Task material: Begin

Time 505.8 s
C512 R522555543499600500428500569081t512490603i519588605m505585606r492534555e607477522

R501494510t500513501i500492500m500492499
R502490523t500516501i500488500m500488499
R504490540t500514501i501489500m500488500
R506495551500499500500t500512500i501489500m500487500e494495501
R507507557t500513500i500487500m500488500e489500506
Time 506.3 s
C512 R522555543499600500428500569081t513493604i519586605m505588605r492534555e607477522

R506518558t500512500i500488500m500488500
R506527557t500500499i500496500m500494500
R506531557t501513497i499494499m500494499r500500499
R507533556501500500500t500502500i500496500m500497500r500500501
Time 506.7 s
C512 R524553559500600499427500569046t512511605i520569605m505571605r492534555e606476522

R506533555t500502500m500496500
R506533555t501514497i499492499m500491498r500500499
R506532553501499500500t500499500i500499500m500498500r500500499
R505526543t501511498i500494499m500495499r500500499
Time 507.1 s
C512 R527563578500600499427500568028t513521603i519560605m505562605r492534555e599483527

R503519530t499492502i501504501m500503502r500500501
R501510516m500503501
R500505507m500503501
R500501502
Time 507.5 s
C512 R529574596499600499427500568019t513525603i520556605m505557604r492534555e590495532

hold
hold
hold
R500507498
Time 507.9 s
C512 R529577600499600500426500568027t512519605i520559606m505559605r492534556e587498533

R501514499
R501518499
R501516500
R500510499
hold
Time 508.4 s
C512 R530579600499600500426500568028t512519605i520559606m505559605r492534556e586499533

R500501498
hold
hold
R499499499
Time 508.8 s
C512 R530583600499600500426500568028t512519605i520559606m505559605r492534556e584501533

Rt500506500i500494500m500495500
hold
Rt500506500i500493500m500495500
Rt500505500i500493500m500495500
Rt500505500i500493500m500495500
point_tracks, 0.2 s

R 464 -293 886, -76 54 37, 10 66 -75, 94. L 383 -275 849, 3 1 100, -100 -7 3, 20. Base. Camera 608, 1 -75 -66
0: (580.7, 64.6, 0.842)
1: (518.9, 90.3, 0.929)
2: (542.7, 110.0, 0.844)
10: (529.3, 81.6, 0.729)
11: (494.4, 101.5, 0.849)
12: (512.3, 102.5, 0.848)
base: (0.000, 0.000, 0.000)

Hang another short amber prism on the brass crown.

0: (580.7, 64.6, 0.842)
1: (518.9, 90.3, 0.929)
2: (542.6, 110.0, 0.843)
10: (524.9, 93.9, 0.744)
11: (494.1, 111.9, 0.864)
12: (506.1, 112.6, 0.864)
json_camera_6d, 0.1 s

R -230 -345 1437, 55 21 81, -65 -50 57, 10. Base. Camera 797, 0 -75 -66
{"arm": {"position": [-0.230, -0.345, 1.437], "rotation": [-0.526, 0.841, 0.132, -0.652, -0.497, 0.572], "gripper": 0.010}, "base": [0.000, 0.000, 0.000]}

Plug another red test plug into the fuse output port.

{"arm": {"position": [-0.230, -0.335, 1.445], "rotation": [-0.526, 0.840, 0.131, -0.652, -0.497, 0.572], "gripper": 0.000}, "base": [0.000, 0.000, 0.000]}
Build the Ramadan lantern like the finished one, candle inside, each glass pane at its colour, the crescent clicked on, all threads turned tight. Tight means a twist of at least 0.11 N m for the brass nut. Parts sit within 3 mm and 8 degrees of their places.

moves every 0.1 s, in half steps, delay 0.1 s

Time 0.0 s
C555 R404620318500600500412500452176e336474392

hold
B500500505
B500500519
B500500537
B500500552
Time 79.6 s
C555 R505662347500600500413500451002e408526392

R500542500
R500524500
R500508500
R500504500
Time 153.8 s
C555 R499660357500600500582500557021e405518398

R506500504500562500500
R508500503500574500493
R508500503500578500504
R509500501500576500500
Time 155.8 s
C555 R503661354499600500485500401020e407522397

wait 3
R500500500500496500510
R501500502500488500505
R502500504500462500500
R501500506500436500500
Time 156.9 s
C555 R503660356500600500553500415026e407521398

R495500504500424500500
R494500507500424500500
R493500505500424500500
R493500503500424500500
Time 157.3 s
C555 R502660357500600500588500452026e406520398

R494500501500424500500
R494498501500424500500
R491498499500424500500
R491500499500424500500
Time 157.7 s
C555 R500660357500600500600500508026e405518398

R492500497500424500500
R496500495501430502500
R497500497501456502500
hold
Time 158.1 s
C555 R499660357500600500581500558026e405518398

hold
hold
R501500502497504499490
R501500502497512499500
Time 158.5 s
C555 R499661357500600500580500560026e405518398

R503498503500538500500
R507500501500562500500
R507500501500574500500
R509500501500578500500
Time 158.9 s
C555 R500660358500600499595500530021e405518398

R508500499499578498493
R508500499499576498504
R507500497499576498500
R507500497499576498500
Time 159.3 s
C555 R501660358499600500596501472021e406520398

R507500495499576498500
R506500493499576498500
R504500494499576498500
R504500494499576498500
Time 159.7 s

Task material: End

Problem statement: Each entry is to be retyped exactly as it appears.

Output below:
Time 505.8 s
C512 R522555543499600500428500569081t512490603i519588605m505585606r492534555e607477522

R501494510t500513501i500492500m500492499
R502490523t500516501i500488500m500488499
R504490540t500514501i501489500m500488500
R506495551500499500500t500512500i501489500m500487500e494495501
R507507557t500513500i500487500m500488500e489500506
Time 506.3 s
C512 R522555543499600500428500569081t513493604i519586605m505588605r492534555e607477522

R506518558t500512500i500488500m500488500
R506527557t500500499i500496500m500494500
R506531557t501513497i499494499m500494499r500500499
R507533556501500500500t500502500i500496500m500497500r500500501
Time 506.7 s
C512 R524553559500600499427500569046t512511605i520569605m505571605r492534555e606476522

R506533555t500502500m500496500
R506533555t501514497i499492499m500491498r500500499
R506532553501499500500t500499500i500499500m500498500r500500499
R505526543t501511498i500494499m500495499r500500499
Time 507.1 s
C512 R527563578500600499427500568028t513521603i519560605m505562605r492534555e599483527

R503519530t499492502i501504501m500503502r500500501
R501510516m500503501
R500505507m500503501
R500501502
Time 507.5 s
C512 R529574596499600499427500568019t513525603i520556605m505557604r492534555e590495532

hold
hold
hold
R500507498
Time 507.9 s
C512 R529577600499600500426500568027t512519605i520559606m505559605r492534556e587498533

R501514499
R501518499
R501516500
R500510499
hold
Time 508.4 s
C512 R530579600499600500426500568028t512519605i520559606m505559605r492534556e586499533

R500501498
hold
hold
R499499499
Time 508.8 s
C512 R530583600499600500426500568028t512519605i520559606m505559605r492534556e584501533

Rt500506500i500494500m500495500
hold
Rt500506500i500493500m500495500
Rt500505500i500493500m500495500
Rt500505500i500493500m500495500
point_tracks, 0.2 s

R 464 -293 886, -76 54 37, 10 66 -75, 94. L 383 -275 849, 3 1 100, -100 -7 3, 20. Base. Camera 608, 1 -75 -66
0: (580.7, 64.6, 0.842)
1: (518.9, 90.3, 0.929)
2: (542.7, 110.0, 0.844)
10: (529.3, 81.6, 0.729)
11: (494.4, 101.5, 0.849)
12: (512.3, 102.5, 0.848)
base: (0.000, 0.000, 0.000)

Hang another short amber prism on the brass crown.

0: (580.7, 64.6, 0.842)
1: (518.9, 90.3, 0.929)
2: (542.6, 110.0, 0.843)
10: (524.9, 93.9, 0.744)
11: (494.1, 111.9, 0.864)
12: (506.1, 112.6, 0.864)
json_camera_6d, 0.1 s

R -230 -345 1437, 55 21 81, -65 -50 57, 10. Base. Camera 797, 0 -75 -66
{"arm": {"position": [-0.230, -0.345, 1.437], "rotation": [-0.526, 0.841, 0.132, -0.652, -0.497, 0.572], "gripper": 0.010}, "base": [0.000, 0.000, 0.000]}

Plug another red test plug into the fuse output port.

{"arm": {"position": [-0.230, -0.335, 1.445], "rotation": [-0.526, 0.840, 0.131, -0.652, -0.497, 0.572], "gripper": 0.000}, "base": [0.000, 0.000, 0.000]}
Build the Ramadan lantern like the finished one, candle inside, each glass pane at its colour, the crescent clicked on, all threads turned tight. Tight means a twist of at least 0.11 N m for the brass nut. Parts sit within 3 mm and 8 degrees of their places.

moves every 0.1 s, in half steps, delay 0.1 s

Time 0.0 s
C555 R404620318500600500412500452176e336474392

hold
B500500505
B500500519
B500500537
B500500552
Time 79.6 s
C555 R505662347500600500413500451002e408526392

R500542500
R500524500
R500508500
R500504500
Time 153.8 s
C555 R499660357500600500582500557021e405518398

R506500504500562500500
R508500503500574500493
R508500503500578500504
R509500501500576500500
Time 155.8 s
C555 R503661354499600500485500401020e407522397

wait 3
R500500500500496500510
R501500502500488500505
R502500504500462500500
R501500506500436500500
Time 156.9 s
C555 R503660356500600500553500415026e407521398

R495500504500424500500
R494500507500424500500
R493500505500424500500
R493500503500424500500
Time 157.3 s
C555 R502660357500600500588500452026e406520398

R494500501500424500500
R494498501500424500500
R491498499500424500500
R491500499500424500500
Time 157.7 s
C555 R500660357500600500600500508026e405518398

R492500497500424500500
R496500495501430502500
R497500497501456502500
hold
Time 158.1 s
C555 R499660357500600500581500558026e405518398

hold
hold
R501500502497504499490
R501500502497512499500
Time 158.5 s
C555 R499661357500600500580500560026e405518398

R503498503500538500500
R507500501500562500500
R507500501500574500500
R509500501500578500500
Time 158.9 s
C555 R500660358500600499595500530021e405518398

R508500499499578498493
R508500499499576498504
R507500497499576498500
R507500497499576498500
Time 159.3 s
C555 R501660358499600500596501472021e406520398

R507500495499576498500
R506500493499576498500
R504500494499576498500
R504500494499576498500
Time 159.7 s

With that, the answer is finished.